捆綁程式 (Bundled Program) – 用於 ExecuTorch 模型驗證的工具¶
簡介¶
BundledProgram 是核心 ExecuTorch 程式的封裝器,旨在協助使用者將測試案例與他們部署的模型進行封裝。BundledProgram 不一定是程式的核心部分,也不是其執行所必需的,但對於各種其他使用案例特別重要,例如模型正確性評估,包括模型啟動過程中的端對端測試。
總體而言,這個程序可以分成兩個階段,而我們在每個階段都提供支援:
Emit 階段:將測試 I/O 案例與 ExecuTorch 程式捆綁在一起,並序列化為 flatbuffer。
Runtime 階段:在運行時訪問、執行和驗證捆綁的測試案例。
Emit 階段¶
此階段主要著重於建立 BundledProgram 並將其作為 flatbuffer 檔案轉儲到磁碟。主要程序如下:
建立模型並發出其 ExecuTorch 程式。
建構
List[MethodTestSuite]以記錄所有需要捆綁的測試案例。使用發出的模型和
List[MethodTestSuite]產生BundledProgram。序列化
BundledProgram並將其轉儲到磁碟。
步驟 1:建立模型並發出其 ExecuTorch 程式。¶
可以使用 ExecuTorch API 從使用者的模型發出 ExecuTorch 程式。請遵循產生範例 ExecuTorch 程式 或 匯出到 ExecuTorch 教學。
步驟 2:建構 List[MethodTestSuite] 以保存測試資訊¶
在 BundledProgram 中,我們建立了兩個新的類別,MethodTestCase 和 MethodTestSuite,以保存 ExecuTorch 程式驗證的必要資訊。
MethodTestCase 代表單個測試案例。每個 MethodTestCase 包含單次執行所需的輸入和預期輸出。
MethodTestCase
- executorch.devtools.bundled_program.config.MethodTestCase.__init__(self, inputs, expected_outputs=None)
用於驗證特定方法的單個測試案例
- 參數
inputs –
具有特定推論方法的 eager_model 單次執行所需的所有輸入。
值得一提的是,雖然捆綁程式和 ET 運行時 API 都支援設定除 torch.tensor 類型以外的輸入,但只有 torch.tensor 類型的輸入才會在方法中實際更新,而其餘輸入只會執行健全性檢查,以查看它們是否符合方法中的預設值。
expected_outputs – 給定輸入的預期輸出,用於驗證。如果使用者只想使用測試案例進行效能分析,則可以為 None。
- 返回
self
MethodTestSuite 包含單個方法的所有測試資訊,包括表示方法名稱的字串,以及所有測試案例的 List[MethodTestCase]
MethodTestSuite
- executorch.devtools.bundled_program.config.MethodTestSuite(method_name, test_cases)[source]
與驗證方法相關的所有測試資訊
- executorch.devtools.bundled_program.config.method_name
要驗證的方法的名稱。
- executorch.devtools.bundled_program.config.test_cases
用於驗證該方法的所有測試案例。
由於每個模型可能有多個推論方法,因此我們需要產生 List[MethodTestSuite] 以保存所有必要的資訊。
步驟 3:產生 BundledProgram¶
我們在 executorch/devtools/bundled_program/core.py 下提供了 BundledProgram 類別,用於捆綁類似 ExecutorchProgram 的變數,包括 ExecutorchProgram、MultiMethodExecutorchProgram 或 ExecutorchProgramManager,以及 List[MethodTestSuite]。
BundledProgram
- executorch.devtools.bundled_program.core.BundledProgram.__init__(self, executorch_program, method_test_suites, pte_file_path=None)

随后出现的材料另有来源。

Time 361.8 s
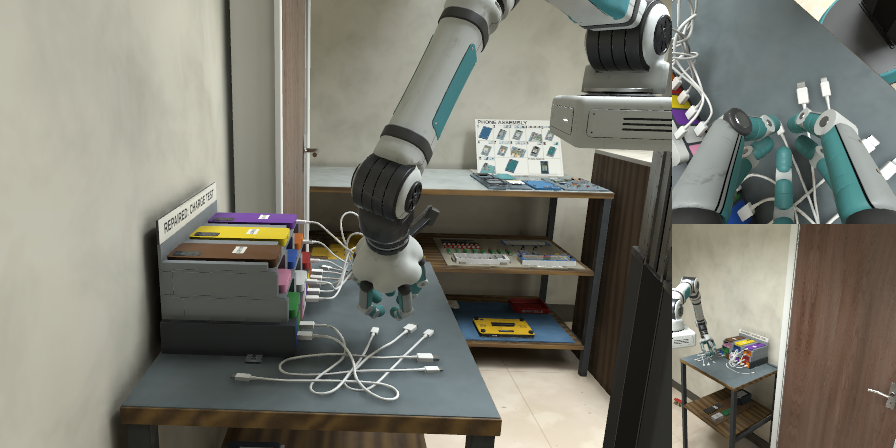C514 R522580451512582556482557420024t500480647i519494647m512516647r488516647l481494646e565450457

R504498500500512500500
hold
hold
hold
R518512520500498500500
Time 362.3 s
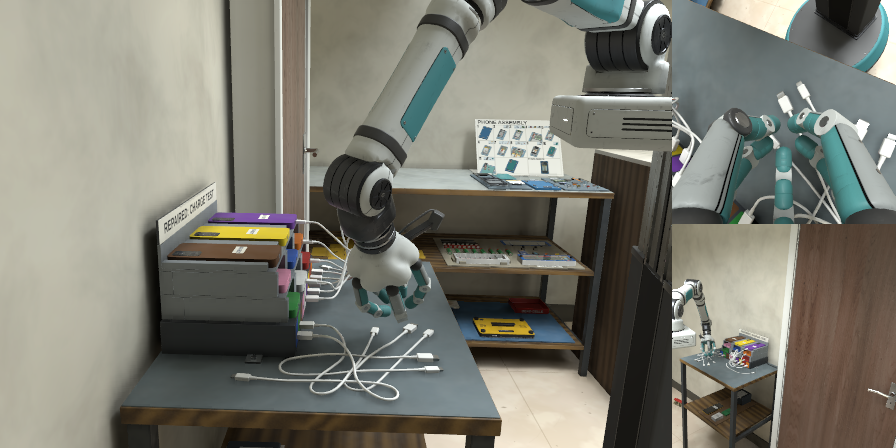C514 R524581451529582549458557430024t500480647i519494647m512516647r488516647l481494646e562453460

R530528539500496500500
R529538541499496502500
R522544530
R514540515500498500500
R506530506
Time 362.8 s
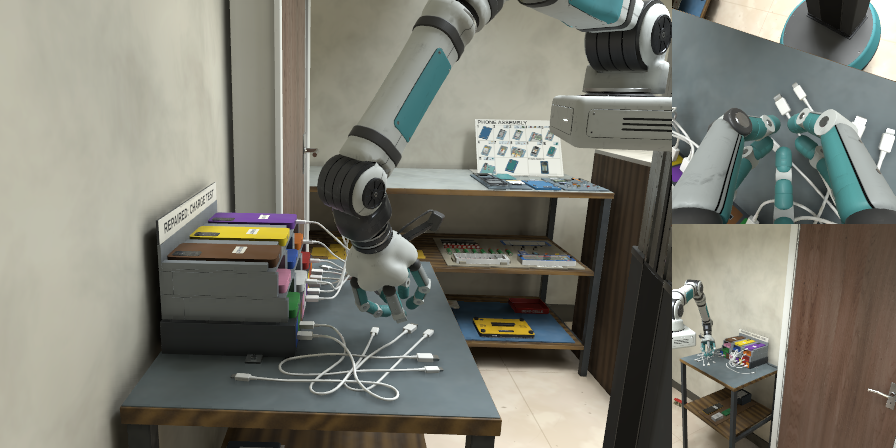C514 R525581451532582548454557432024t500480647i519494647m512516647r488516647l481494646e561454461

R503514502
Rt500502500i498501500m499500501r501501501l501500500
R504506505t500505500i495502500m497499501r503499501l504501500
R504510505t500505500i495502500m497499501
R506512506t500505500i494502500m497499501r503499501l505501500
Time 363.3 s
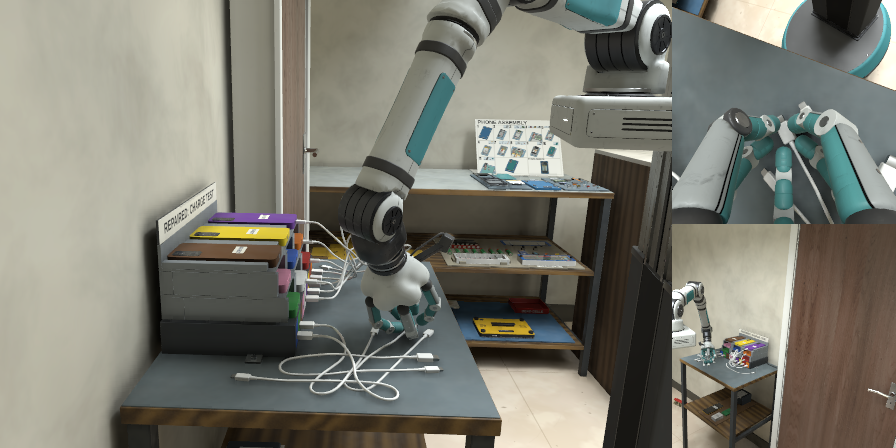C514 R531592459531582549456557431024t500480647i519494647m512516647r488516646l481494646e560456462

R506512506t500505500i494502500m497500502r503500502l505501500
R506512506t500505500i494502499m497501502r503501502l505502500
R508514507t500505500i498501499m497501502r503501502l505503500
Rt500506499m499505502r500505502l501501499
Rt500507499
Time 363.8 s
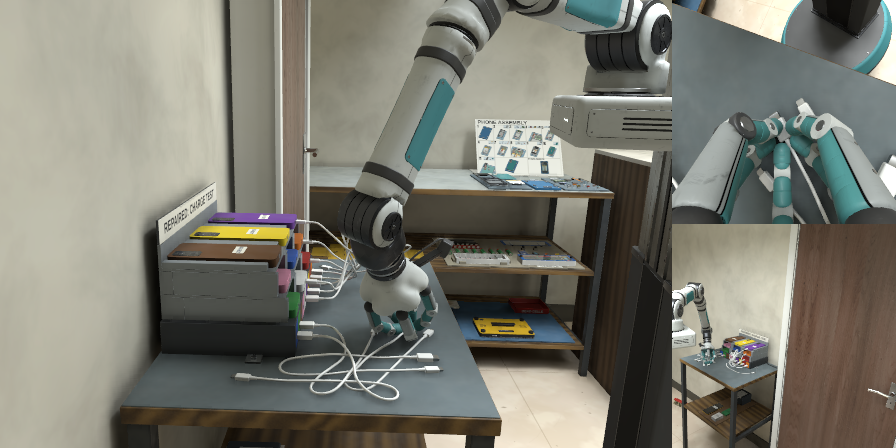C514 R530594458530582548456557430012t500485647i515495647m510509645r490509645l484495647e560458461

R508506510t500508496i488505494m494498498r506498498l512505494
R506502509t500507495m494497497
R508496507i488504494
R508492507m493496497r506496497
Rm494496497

透過將給定的程式和 method_test_suites 捆綁在一起來建立 BundledProgram。
- 參數
executorch_program – 要捆綁的程式。
method_test_suites – 要捆綁的特定方法的測試案例。
pte_file_path – 如果未提供 executorch_program,則為反序列化程式的 pte 檔案的路徑。
BundledProgram 的建構子將在內部執行健全性檢查,以查看給定的 List[MethodTestSuite] 是否符合給定程式的需求。具體來說:
List[MethodTestSuite]中每個MethodTestSuite的 method_names 也應該在程式中。請注意,無需為程式中的每個方法設定測試案例。每個測試案例的元資料應滿足相應推論方法輸入的要求。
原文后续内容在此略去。